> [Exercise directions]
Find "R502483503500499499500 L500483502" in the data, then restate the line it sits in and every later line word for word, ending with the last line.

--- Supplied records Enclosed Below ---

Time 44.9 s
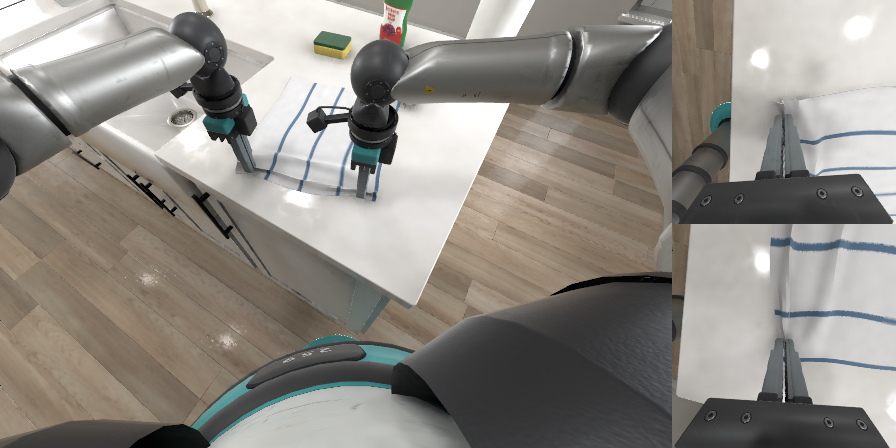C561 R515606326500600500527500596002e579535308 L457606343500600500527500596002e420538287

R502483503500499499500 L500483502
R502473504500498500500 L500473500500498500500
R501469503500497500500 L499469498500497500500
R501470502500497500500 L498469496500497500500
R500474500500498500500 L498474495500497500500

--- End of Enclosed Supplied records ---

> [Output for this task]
R502483503500499499500 L500483502
R502473504500498500500 L500473500500498500500
R501469503500497500500 L499469498500497500500
R501470502500497500500 L498469496500497500500
R500474500500498500500 L498474495500497500500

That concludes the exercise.